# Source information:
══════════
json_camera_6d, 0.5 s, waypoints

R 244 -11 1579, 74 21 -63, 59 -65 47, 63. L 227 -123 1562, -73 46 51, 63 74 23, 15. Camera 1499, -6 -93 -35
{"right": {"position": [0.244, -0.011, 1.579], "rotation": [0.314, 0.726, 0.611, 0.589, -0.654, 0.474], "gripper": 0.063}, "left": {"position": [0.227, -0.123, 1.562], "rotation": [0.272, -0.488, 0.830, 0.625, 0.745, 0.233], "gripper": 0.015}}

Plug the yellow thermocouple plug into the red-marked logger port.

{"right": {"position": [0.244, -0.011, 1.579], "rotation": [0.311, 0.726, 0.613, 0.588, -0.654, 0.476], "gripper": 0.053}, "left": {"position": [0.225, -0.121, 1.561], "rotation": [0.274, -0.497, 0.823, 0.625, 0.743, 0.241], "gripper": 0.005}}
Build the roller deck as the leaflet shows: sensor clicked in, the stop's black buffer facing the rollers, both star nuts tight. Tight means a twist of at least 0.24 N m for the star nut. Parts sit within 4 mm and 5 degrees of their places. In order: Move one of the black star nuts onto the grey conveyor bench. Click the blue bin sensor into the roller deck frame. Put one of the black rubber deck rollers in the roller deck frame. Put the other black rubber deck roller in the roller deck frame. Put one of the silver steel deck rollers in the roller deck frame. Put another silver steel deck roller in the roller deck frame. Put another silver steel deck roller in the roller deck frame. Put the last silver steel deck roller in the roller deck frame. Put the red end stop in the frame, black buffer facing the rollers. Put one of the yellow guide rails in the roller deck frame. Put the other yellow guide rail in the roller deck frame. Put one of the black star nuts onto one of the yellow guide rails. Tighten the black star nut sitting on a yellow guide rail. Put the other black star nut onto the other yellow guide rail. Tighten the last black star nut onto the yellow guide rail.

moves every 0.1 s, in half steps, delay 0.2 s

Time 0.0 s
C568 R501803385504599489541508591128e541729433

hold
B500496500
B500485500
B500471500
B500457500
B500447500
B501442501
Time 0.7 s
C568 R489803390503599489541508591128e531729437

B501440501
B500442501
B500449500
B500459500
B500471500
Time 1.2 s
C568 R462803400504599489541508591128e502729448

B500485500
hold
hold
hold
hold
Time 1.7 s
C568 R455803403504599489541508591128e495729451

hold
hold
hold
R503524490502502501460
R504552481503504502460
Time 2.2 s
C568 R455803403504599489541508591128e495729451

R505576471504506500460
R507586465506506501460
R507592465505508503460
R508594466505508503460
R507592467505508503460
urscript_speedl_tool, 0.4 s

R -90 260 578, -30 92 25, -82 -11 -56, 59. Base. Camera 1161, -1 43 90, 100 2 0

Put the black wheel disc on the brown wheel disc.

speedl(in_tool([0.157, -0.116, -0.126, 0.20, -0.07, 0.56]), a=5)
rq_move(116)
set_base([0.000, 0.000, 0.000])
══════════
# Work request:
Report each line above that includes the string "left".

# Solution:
{"right": {"position": [0.244, -0.011, 1.579], "rotation": [0.314, 0.726, 0.611, 0.589, -0.654, 0.474], "gripper": 0.063}, "left": {"position": [0.227, -0.123, 1.562], "rotation": [0.272, -0.488, 0.830, 0.625, 0.745, 0.233], "gripper": 0.015}}
{"right": {"position": [0.244, -0.011, 1.579], "rotation": [0.311, 0.726, 0.613, 0.588, -0.654, 0.476], "gripper": 0.053}, "left": {"position": [0.225, -0.121, 1.561], "rotation": [0.274, -0.497, 0.823, 0.625, 0.743, 0.241], "gripper": 0.005}}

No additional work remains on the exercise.